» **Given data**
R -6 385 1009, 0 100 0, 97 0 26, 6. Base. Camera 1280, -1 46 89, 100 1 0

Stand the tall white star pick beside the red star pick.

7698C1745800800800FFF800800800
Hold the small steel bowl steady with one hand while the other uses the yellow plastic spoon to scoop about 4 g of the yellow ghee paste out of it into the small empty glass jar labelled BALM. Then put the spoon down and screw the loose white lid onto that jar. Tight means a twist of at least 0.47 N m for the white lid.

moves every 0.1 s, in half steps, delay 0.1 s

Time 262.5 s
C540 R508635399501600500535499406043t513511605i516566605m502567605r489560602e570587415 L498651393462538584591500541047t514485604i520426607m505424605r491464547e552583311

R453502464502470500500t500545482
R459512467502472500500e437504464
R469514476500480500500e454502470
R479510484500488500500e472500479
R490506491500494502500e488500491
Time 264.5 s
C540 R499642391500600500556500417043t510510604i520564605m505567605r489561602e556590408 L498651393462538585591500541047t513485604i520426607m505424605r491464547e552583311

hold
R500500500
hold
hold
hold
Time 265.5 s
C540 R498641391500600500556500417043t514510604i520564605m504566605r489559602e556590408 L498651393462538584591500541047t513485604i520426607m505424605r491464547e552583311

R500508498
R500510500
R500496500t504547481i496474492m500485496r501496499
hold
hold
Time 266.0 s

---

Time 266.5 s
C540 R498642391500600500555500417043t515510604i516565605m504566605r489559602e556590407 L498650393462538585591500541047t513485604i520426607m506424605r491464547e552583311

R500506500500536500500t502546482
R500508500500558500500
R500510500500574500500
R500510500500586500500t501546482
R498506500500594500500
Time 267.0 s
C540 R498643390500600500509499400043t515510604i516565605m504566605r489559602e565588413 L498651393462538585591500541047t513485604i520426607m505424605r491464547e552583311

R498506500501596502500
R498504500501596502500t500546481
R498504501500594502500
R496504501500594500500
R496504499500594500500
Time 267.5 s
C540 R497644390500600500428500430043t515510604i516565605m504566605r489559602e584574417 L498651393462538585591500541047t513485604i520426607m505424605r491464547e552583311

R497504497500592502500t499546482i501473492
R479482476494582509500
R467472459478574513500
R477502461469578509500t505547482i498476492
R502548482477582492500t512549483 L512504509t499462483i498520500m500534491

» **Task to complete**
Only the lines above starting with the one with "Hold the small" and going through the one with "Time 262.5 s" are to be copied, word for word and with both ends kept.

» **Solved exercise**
Hold the small steel bowl steady with one hand while the other uses the yellow plastic spoon to scoop about 4 g of the yellow ghee paste out of it into the small empty glass jar labelled BALM. Then put the spoon down and screw the loose white lid onto that jar. Tight means a twist of at least 0.47 N m for the white lid.

moves every 0.1 s, in half steps, delay 0.1 s

Time 262.5 s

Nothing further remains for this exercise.